I can think of two problems with the traditional approach to data validation. First is that it resides in the wrong layer(s) in the application (that is, in the database or, worse, the UI). Second is the aforementioned error that there is one valid schema for a set of data.
Putting Validation in its Proper Place
I’ve said it before, and I’ll say it again: business applications are about automating processes. Too often, we think in terms of the data that we’re dealing with, but data is only important in as much as it supports the process that we’re trying to automate. So what does that tell us about the proper place of data validation?
You guessed it! Data validation should occur as part of the process in which it participates. “But what does that mean? After all, I’ve got some data validation occurring on my form, some in my business layer, and some final validation (via constraints) in my database. If my application is automating a process, and I’ve got validation sprinkled throughout that process, isn’t my validation occurring in my process?” you say.
Okay, now you’re being clever-too clever for your own good. Yes, I’ll be the first to say that even something as simple as directly updating a record is a process (or a workflow, if you prefer). Process is everywhere in a business, and our applications participate in it even when we don’t think about it per se.
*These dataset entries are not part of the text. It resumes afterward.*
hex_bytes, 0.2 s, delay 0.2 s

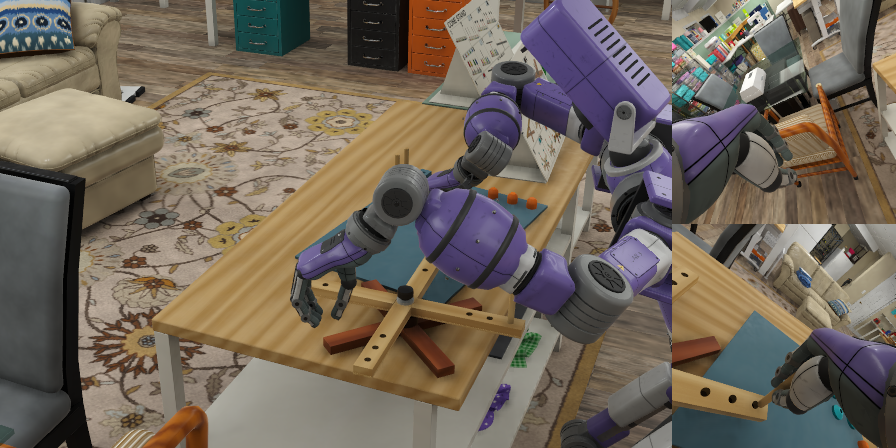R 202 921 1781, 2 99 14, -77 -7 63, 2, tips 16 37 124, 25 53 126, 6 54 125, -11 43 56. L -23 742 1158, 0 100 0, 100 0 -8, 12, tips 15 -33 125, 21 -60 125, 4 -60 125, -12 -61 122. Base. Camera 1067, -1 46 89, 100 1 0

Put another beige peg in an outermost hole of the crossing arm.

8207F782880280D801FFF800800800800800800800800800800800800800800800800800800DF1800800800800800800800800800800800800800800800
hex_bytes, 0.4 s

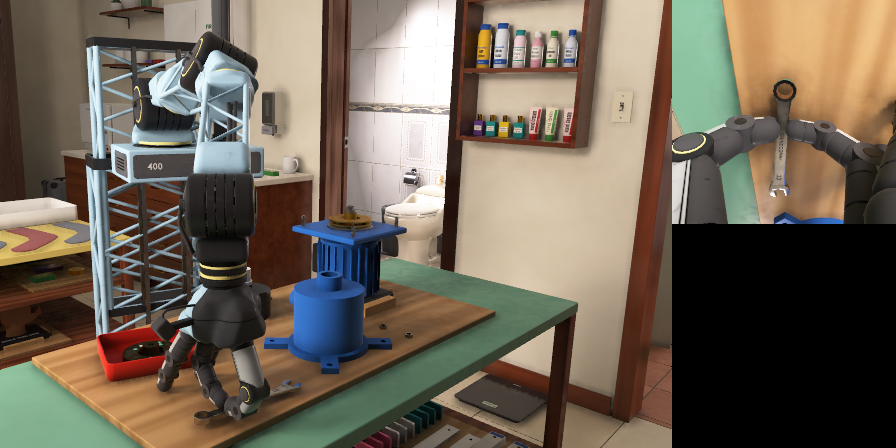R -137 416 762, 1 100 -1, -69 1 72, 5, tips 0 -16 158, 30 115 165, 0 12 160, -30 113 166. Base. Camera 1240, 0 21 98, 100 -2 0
But my point is that we need to be thinking about everything our applications do as part of a process.
Once we do that, we’ll start thinking about the various pieces of our application in a way that makes good business sense. I’m talking about reducing the impedance mismatch (to steal a term from the object-relational mapping world) between how we think about designing our applications and how businesses think about what they do.
Good object-oriented design will take us far. Domain-driven design goes a bit further, and service orientation can help us in the long run. But we need to realize that the underlying domain in business software is process-centric, and we need to start aligning our design with the business domain.
But what does this mean in terms of validation? It means that a set of data is valid only when it intersects with a point in a process. Therefore, our validation schemas should not only specify constraints and rules but they should also be linked to a point in the data’s lifetime. It means that we can’t design our constraints and rules in the database, nor should we stuff them into the UI tier, at least not directly. In fact, we probably shouldn’t even put them in our business tier or domain model per se.
Rather, data validation should be a separate layer, a service, that we can ask at any given point in a process: “Is this data valid right now?” Again, this implies that our constraints and rules tie themselves explicitly to data lifetime, so we need frameworks and tools that support this.
As it stands today, the best toolset and framework I’ve seen that could support an approach like this (apart from writing a custom one, of course) is Windows Workflow Foundation (WF). It has a built-in rules engine, and it has explicit support for state-based workflows (a.k.a., state machine workflows). It is very extensible, and it is being advocated strongly by the biggest software vendor in the world as part of their foundational technologies for the future.
This article really isn’t about WF, though. Perhaps in a future article, I or someone similarly inspired will create a working solution in WF that does what I’m suggesting, namely, joining business rules (including constraints, which I think of as part of business rules) and state machine workflow in such a way that a client can query the workflow to determine if the related data is valid in its current state, the state being the delimiter in the data’s lifetime in which validation rules can be inhered.
Hopefully, you can imagine how you can still have a domain model, with all its behavior-based objects that participate on a more finely grained level in the overall process. For instance, one of the domain object’s methods might move the object (and related objects) from one state in a workflow to another and, in the process (no pun intended), ask the workflow if it is valid in the new state.
With such an approach, you more closely mirror the truth of business processes, namely that data validity is point-in-process-sensitive.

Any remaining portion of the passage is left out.